A fabricação de ídolos e a escassez de saúde mental no mercado do k-pop

Com fãs fiéis ao redor do mundo, o fenômeno do pop sul-coreano (k-pop) tem alcançado paradas globais e ocupado espaço no Ocidente. Ele chama a atenção pela versatilidade de conceitos, pela produção de seus MVs (music videos) e pelo carisma de suas girl e boy groups

(Isso porque não citei as músicas chiclete, aquelas que grudam e insistem em ficar na nossa cabeça.) 

Para ter noção da magnitude desse mercado, a indústria do k-pop chega a movimentar mais de 16 bilhões de reais por ano.

Além do idioma em que as músicas são cantadas, o k-pop diverge do mercado ocidental por uma série de outros fatores. Um deles é a maneira como artistas são contratados e treinados pelas agências de entretenimento sul-coreanas.

Para fazer sucesso, meninas e meninos passam anos da sua infância e adolescência trabalhando como trainees. Enquanto se preparam para se tornarem estrelas, esses jovens têm aulas de dança, canto e são orientados a manter uma imagem pública aceitável.

E é aí que as coisas complicam um pouco.

Gestão da imagem dentro de padrões tóxicos

Os sul-coreanos são, em geral, uma sociedade muito vaidosa e que se preocupa muito em como é percebida pelos outros.

Para dar um exemplo, vou contar que existe uma tabela de peso e altura ideais aos sul-coreanos. Uma mulher cuja altura seja de 155cm (a minha) deve pesar, no máximo, 44,5kg (e garanto que não estou nem perto de pesar isso). A tabela foi divulgada em uma revista feminina; o assunto, comentado no livro “When Culture Impacts Health”, de Cathy Banwell e Jane Dixon.

Essa, entretanto, é apenas uma das maneiras pelas quais os padrões estéticos e comportamentais se manifestam na Coreia do Sul.

O mercado construtor de idols (ídolos) – como é chamada a parcela de jovens que consegue ser debutada e promovida na indústria do k-pop – está repleto de padrões que influenciam esses jovens de maneira grave.

Meninas comemoram por estar abaixo do peso e, assim como meninos, passam por dietas rigorosas – com valores nutricionais míseros – para ficarem “em forma”. Alguns deles, inclusive, têm que passar por procedimentos cirúrgicos para se ajustarem aos padrões de beleza. 

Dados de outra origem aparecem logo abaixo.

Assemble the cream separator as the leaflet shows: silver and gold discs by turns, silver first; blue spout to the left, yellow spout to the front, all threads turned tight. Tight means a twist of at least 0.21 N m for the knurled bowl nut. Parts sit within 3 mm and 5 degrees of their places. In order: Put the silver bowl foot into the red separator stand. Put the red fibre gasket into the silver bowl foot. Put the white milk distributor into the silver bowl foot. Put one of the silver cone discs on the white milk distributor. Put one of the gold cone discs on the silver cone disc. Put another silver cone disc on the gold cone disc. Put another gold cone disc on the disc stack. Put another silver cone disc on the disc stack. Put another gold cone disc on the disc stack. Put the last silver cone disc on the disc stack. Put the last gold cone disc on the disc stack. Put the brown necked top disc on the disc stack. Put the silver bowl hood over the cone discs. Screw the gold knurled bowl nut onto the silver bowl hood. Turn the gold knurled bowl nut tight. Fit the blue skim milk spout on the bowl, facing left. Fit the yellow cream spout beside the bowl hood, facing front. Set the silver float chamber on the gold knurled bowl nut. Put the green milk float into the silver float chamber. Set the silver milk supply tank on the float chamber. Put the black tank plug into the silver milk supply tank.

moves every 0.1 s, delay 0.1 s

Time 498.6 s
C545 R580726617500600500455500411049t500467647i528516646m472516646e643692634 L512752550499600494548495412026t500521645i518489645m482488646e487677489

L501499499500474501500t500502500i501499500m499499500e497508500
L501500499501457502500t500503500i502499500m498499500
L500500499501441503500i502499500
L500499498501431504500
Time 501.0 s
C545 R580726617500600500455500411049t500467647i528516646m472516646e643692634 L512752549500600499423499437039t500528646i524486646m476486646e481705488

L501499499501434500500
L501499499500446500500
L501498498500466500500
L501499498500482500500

Porém, a pressão vai além do físico. A maioria das empresas de entretenimento assina contratos em que há cláusulas proibitivas, impedindo que os idols, por exemplo, usem smartphones ou namorem. Relacionamentos que se tornam públicos têm grandes chances de serem rompidos por pressão do público e da própria empresa. 

Como se não fosse o suficiente, a maior parte do lucro dos girl e boy groups fica com as empresas. Afinal, elas pagaram pela sua moradia (todos os idols obrigatoriamente saem de casa para morar com idols do mesmo grupo), pelo seu treinamento e pelos retoques visuais. Mesmo os grupos de k-pop mais bem sucedidos demoram a ter retorno financeiro em suas contas bancárias. É preciso muito trabalho para fazer sucesso.

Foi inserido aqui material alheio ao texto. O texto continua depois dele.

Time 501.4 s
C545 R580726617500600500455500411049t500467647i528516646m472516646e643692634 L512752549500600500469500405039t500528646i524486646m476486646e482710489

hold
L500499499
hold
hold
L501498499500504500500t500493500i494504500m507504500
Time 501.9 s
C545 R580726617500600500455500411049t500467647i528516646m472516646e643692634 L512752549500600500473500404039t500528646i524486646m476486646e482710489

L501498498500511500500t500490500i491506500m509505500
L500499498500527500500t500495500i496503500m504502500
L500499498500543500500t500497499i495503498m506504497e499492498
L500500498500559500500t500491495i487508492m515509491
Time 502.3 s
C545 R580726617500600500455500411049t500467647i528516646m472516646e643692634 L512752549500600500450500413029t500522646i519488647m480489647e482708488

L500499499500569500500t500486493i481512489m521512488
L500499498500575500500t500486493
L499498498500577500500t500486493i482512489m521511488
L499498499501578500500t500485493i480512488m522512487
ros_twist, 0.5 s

Com todo esse cenário à mostra, a impressão que fica é a de que as agências de entretenimento contratam robôs pré-programados e não seres humanos cujo sonho é contribuir para a música de seu país. 

O papel da opinião pública

Com um índice de 95% de estresse a nível populacional e com as mais numerosas ocorrências de suicídio dentre os países da OCDE, a sociedade sul-coreana deixa a desejar quando o assunto é opinião pública.

Quilos a mais, coxas grossas e olhos sem pálpebras duplas são o suficiente para despertar os mais variados tipos de xingamentos de internautas que, no anonimato, não poupam esforços para criticar. Tais críticas se intensificam quando o assunto é doença mental, enxergada por muitos sul-coreanos como falha de caráter e fraqueza.

Ainda assim, escândalos como o do cantor Seungri, acusado de embebedar garotas em seu clube noturno a fim de coagi-las a ter relações sexuais gravadas com seus clientes, são silenciados pelo bem da moral.

Ainda assim, poucos criticam fotos de meninas de dezesseis anos em saias curtíssimas e em posições duplamente inocentes e sensuais – que existem, obviamente, para atrair o olhar do público masculino.

O fato de que o público continua apoiando padrões estéticos e o tratamento dado a esses jovens é, no mínimo, problemático. Em uma sociedade tão estressada, comportamentos tóxicos que perpetuam a insensibilidade podem ser facilmente explicados – mas não justificados. 

Esse tipo de atitude pode levar a acontecimentos extremos. Artistas como Jonghyun e Sulli, que tiveram a coragem de defender a diversidade e entendiam a importância de falar sobre saúde mental publicamente, tiraram a própria vida após terem sido alvo de comentários maldosos na internet.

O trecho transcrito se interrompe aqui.